Nasal cannulae, used as the patient interface in all three trials, are an attractive option for understaffed environments because they generally require lower levels of nursing supervision to use safely [39]. The basic circuits and simplified care protocols meant that the equipment required few adjustments, especially when compared with invasive mechanical ventilation.
There are elements of each of these studies that epitomize context-appropriate innovation and research. The bubble CPAP circuit deployed in the Bangladesh study was fashioned out of readily available, cheap equipment (standard nasal cannula, a shampoo bottle and intravenous fluid tubing) so the cost of the circuit was approximately $3 per patient [35▪]. They used an oxygen concentrator and no driver in the circuit with additional cost savings.” https://www.ncbi.nlm.nih.gov/pmc/articles/PMC6319564/
here’s a build diagram for a bubble cpap
https://www.edjones.org/articles/bubble-cpap-in-resource-poor-settings/?fbclid=IwAR05oxQ2tPg1LDD6o73cBWOGKukaYBq8APcFpNmB1y900nPovTwV0yFBWBQ
are studies indicating it’s helpful for adults (despite its primary use in infants)

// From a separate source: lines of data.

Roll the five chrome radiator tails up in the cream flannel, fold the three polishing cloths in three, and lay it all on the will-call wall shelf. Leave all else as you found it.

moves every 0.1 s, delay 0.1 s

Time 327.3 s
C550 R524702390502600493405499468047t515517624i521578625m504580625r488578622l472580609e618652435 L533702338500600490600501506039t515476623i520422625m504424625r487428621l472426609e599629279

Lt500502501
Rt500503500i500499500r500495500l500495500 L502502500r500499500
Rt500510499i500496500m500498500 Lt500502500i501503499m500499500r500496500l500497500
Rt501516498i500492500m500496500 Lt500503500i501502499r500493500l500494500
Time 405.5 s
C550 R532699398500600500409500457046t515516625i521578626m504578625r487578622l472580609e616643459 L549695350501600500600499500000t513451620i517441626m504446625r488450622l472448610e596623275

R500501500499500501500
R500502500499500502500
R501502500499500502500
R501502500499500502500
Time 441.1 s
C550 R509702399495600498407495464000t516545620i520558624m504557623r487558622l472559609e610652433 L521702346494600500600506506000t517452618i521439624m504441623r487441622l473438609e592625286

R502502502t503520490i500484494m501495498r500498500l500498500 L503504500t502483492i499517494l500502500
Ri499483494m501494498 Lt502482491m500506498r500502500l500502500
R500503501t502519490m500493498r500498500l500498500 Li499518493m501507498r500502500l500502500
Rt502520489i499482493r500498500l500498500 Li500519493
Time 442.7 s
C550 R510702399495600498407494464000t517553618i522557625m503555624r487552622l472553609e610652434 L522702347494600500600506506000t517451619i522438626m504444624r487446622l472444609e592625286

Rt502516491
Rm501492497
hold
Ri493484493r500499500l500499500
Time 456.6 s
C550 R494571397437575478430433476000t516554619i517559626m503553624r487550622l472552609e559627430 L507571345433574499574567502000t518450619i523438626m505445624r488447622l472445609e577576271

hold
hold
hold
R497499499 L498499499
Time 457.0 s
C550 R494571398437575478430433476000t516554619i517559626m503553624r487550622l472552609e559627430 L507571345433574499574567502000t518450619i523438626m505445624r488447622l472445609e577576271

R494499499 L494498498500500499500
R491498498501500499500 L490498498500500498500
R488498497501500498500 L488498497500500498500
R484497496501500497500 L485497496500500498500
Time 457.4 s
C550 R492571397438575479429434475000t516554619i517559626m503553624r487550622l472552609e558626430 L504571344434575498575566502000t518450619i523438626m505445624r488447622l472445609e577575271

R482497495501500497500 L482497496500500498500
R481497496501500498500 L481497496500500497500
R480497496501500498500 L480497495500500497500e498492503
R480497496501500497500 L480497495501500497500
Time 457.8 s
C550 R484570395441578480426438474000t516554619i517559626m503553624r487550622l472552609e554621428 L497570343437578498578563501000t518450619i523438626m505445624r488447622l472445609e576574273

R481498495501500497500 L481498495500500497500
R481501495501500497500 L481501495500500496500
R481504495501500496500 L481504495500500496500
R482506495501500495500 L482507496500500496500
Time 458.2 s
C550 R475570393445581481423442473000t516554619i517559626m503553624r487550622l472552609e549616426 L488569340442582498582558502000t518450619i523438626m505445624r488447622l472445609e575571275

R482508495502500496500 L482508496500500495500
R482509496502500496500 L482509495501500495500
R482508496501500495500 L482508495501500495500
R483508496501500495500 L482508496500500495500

https://intjem.biomedcentral.com/articles/10.1186/s12245-019-0224-0
This is super interesting—Some of the most interesting-sounding links seem broken, though [edit: fixed]
A “portable, easy-to-use ventilator” was highlighted in the Johns Hopkins Center for Health Security report on Technologies to Address Global Catastrophic Biological Risks (press release, full PDF). Their write-up of this technology is on page 61-63 of the report.
One of the sources they link describes the OneBreath ventilator. Might be a good place to start looking!